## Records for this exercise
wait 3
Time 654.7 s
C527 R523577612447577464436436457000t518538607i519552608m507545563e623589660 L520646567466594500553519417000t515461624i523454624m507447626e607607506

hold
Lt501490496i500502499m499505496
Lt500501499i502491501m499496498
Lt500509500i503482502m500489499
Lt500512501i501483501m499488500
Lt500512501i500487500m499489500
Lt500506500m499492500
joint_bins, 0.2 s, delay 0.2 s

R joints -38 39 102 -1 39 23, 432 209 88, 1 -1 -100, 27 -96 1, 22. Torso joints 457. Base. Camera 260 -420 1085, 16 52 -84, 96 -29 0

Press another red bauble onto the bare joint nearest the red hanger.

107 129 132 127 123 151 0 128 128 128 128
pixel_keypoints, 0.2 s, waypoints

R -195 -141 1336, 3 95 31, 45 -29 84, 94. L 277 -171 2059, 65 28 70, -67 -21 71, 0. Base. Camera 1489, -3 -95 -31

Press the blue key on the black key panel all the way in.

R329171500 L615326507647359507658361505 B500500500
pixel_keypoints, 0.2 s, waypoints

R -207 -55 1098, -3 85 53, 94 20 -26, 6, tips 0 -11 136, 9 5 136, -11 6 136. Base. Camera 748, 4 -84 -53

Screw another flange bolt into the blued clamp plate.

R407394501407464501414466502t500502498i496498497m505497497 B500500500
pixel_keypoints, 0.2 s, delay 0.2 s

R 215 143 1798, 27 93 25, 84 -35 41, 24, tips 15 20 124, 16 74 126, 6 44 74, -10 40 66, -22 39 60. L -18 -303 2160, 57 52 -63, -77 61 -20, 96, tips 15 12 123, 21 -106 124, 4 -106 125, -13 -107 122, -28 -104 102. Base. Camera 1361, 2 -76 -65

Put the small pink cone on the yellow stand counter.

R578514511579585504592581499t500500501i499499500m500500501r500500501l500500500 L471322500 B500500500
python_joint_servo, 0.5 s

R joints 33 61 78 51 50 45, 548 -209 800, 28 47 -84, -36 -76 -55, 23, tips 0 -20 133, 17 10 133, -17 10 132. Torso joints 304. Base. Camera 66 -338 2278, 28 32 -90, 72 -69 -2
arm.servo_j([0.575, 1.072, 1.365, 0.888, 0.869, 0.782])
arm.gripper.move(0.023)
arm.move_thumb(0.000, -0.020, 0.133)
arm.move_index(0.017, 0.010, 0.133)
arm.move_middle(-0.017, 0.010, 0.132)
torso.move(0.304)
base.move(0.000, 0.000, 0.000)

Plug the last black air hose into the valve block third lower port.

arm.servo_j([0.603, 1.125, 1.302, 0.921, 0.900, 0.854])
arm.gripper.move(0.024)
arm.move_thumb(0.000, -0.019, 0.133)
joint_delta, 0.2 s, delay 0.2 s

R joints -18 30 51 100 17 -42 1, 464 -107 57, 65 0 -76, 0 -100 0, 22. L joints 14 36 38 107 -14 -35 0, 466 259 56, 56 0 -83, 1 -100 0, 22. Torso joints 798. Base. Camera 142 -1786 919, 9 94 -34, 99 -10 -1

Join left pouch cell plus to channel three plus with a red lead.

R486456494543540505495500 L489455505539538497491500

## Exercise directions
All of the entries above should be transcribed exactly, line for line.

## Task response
wait 3
Time 654.7 s
C527 R523577612447577464436436457000t518538607i519552608m507545563e623589660 L520646567466594500553519417000t515461624i523454624m507447626e607607506

hold
Lt501490496i500502499m499505496
Lt500501499i502491501m499496498
Lt500509500i503482502m500489499
Lt500512501i501483501m499488500
Lt500512501i500487500m499489500
Lt500506500m499492500
joint_bins, 0.2 s, delay 0.2 s

R joints -38 39 102 -1 39 23, 432 209 88, 1 -1 -100, 27 -96 1, 22. Torso joints 457. Base. Camera 260 -420 1085, 16 52 -84, 96 -29 0

Press another red bauble onto the bare joint nearest the red hanger.

107 129 132 127 123 151 0 128 128 128 128
pixel_keypoints, 0.2 s, waypoints

R -195 -141 1336, 3 95 31, 45 -29 84, 94. L 277 -171 2059, 65 28 70, -67 -21 71, 0. Base. Camera 1489, -3 -95 -31

Press the blue key on the black key panel all the way in.

R329171500 L615326507647359507658361505 B500500500
pixel_keypoints, 0.2 s, waypoints

R -207 -55 1098, -3 85 53, 94 20 -26, 6, tips 0 -11 136, 9 5 136, -11 6 136. Base. Camera 748, 4 -84 -53

Screw another flange bolt into the blued clamp plate.

R407394501407464501414466502t500502498i496498497m505497497 B500500500
pixel_keypoints, 0.2 s, delay 0.2 s

R 215 143 1798, 27 93 25, 84 -35 41, 24, tips 15 20 124, 16 74 126, 6 44 74, -10 40 66, -22 39 60. L -18 -303 2160, 57 52 -63, -77 61 -20, 96, tips 15 12 123, 21 -106 124, 4 -106 125, -13 -107 122, -28 -104 102. Base. Camera 1361, 2 -76 -65

Put the small pink cone on the yellow stand counter.

R578514511579585504592581499t500500501i499499500m500500501r500500501l500500500 L471322500 B500500500
python_joint_servo, 0.5 s

R joints 33 61 78 51 50 45, 548 -209 800, 28 47 -84, -36 -76 -55, 23, tips 0 -20 133, 17 10 133, -17 10 132. Torso joints 304. Base. Camera 66 -338 2278, 28 32 -90, 72 -69 -2
arm.servo_j([0.575, 1.072, 1.365, 0.888, 0.869, 0.782])
arm.gripper.move(0.023)
arm.move_thumb(0.000, -0.020, 0.133)
arm.move_index(0.017, 0.010, 0.133)
arm.move_middle(-0.017, 0.010, 0.132)
torso.move(0.304)
base.move(0.000, 0.000, 0.000)

Plug the last black air hose into the valve block third lower port.

arm.servo_j([0.603, 1.125, 1.302, 0.921, 0.900, 0.854])
arm.gripper.move(0.024)
arm.move_thumb(0.000, -0.019, 0.133)
joint_delta, 0.2 s, delay 0.2 s

R joints -18 30 51 100 17 -42 1, 464 -107 57, 65 0 -76, 0 -100 0, 22. L joints 14 36 38 107 -14 -35 0, 466 259 56, 56 0 -83, 1 -100 0, 22. Torso joints 798. Base. Camera 142 -1786 919, 9 94 -34, 99 -10 -1

Join left pouch cell plus to channel three plus with a red lead.

R486456494543540505495500 L489455505539538497491500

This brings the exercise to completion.